Augustus De Morgan: Dunce
Summary
- West was backward in math (elementary arithmetic) from early Greek and Roman times.
- Took 2000 years to understand their inferiority
- then started importing Indian arithmetic 10th c. on
- foolishly called it "Arabic" numerals then or "Hindu-Arabic numerals" today
Summary (contd.)
- But took very long to understand its fundamental differences from Roman Christian pebble arithmetic
- such as place-value, it's efficiency, use of large numbers, zero, negative numbers.
- Those who learnt school arithmetic from us, how can they claim to be superior in math?
- The colonizer left but his lies remain in your mind!
Epilogue: fractions and the Roman Christian calendar (astronomy)
- Bad arithmetic leads to bad science.
- Roman-Christian arithmetic which lacked fractions
- hence led to the shoddy Roman-Christian calendar
- which we accept as our national calendar today.
But the Roman calendar was equally lousy
- The Julian calendar was made by Egyptians,
- hence after the Roman conquest of Egypt)
- needed a corrective year of 445 days! 😀
- Romans laughably didn't even grasp the Egyptian prescription
- that every 4th year must be a leap year.
Augustus Caesar
- For 20 years Romans kept making every 3rd year a leap year 😀
- Then Augustus Caesar corrected it, hence got the month August named after himself,
- and got it increased to 31 days.
So, Roman calendar based on vanity of Roman emperors, Julius, Augustus
- NOT scientific
- Hence, months have varying durations 28, 29, 30, 31 days.
- Nothing to do with any observed motion of the moon. (Word MONTH derives from moon.)
- But we think it is "scientific temper" to adopt this unscientific calendar,
- not the Indian calendar in which every month has EXACTLY 30 tithi-s.
Later it became the official Christian calendar
- First Council of Nicaea (ca. 325 CE) adopted this as the official Christian calendar
- to fix a common date of Easter, to bring about unity among Christians in the Roman Empire.
- So, it can accurately be called the Roman-Christian calendar.
- Gregorian reform of 1582 done by a Pope since this miserable calendar was failing badly for centuries.
All of our colonized historians use this calendar
- they give dates using the terms AD and BC
- so that belief in Christ (as our Lord) is asserted in every date
- though historicity of Jesus is very doubtful.

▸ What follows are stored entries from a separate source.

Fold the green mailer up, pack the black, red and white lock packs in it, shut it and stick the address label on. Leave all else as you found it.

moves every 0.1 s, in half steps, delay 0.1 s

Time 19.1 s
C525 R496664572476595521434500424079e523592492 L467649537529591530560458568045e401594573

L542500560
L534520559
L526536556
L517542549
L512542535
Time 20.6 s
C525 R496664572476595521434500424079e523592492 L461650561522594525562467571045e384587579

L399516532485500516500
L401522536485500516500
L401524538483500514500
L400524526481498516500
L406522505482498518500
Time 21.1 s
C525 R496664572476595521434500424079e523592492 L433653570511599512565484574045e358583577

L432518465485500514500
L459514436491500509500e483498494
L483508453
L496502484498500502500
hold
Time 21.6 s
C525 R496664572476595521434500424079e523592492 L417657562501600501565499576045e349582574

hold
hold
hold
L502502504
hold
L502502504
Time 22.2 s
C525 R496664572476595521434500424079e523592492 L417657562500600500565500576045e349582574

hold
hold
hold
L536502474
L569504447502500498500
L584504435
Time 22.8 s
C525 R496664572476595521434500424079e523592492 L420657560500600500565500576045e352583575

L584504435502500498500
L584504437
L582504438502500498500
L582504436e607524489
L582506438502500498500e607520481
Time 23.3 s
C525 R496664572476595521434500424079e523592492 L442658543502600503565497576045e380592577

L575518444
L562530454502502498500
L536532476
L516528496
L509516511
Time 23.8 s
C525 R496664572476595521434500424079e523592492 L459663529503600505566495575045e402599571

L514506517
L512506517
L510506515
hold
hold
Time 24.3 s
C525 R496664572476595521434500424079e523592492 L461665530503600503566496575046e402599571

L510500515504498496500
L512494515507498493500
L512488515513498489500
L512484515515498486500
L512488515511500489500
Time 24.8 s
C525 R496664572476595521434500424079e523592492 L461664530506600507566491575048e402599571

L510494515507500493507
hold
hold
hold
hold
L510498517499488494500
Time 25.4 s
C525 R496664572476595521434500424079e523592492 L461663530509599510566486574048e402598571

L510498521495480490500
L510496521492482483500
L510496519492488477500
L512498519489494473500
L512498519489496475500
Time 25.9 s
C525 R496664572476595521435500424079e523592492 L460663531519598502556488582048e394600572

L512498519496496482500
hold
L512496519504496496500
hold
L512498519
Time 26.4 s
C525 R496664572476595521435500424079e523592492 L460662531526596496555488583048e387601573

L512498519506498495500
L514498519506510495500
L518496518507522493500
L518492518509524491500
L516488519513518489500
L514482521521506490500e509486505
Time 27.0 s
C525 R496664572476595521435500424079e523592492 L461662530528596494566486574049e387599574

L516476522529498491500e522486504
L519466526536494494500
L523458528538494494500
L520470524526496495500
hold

- The colonized think imitating the West (long dominated by the church) is secular!😀
- Hence, also, our only two secular festivals Independence Day and Republic day
- are defined only on the Roman-Christian calendar
- though that term is never used.
But scientific Indian calendar
- is called Hindu calendar
- although it is clearly used also by Buddhists, Jains, Sikhs
Critical point
- Roman-Christian calendar is bad because of bad Roman-Christian arithmetic
- which lacks fractions
- hence could not depict the (tropical or sidereal) year accurately
- and could not calculate the "synodic" month
- still determined by religious authority of a synod or priest.
Egyptians HAD unit fractions
- as in the famous "Eye of Horus fraction"
- but inferior Graeco-Roman arithmetic had no way to depict general fractions
- Can't write \(\frac{4}{5}\) as \(\frac{IV}{V}\) (then cancel the V?! 😀)
- Hence used the primitive system of leap years.
Christoph Clavius, author of the Gregorian reform
- introduced Indian fractions (direct from India) as practical mathematics in the Jesuit syllabus in ca. 1576
- but due to widespread ignorance of fractions in Roman-Christian Europe then
- the Gregorian calendar continues to use the primitive system of leap years.
Calendar still inferior and unscientific
- Consequently it does not get the tropical year right from year to year
- but only on a thousand year average.
- The Gregorian calendar is still bad an unscientific
- but, for us, aping the West means being superior!
Key point: ALL these cases
- of arithmetic, algebra, trigonometry
- involved various degrees of conceptual incomprehension
- by Europeans while copying from Indians
- but we have declared the duffer as "superior"
- and are playing "follow the leader".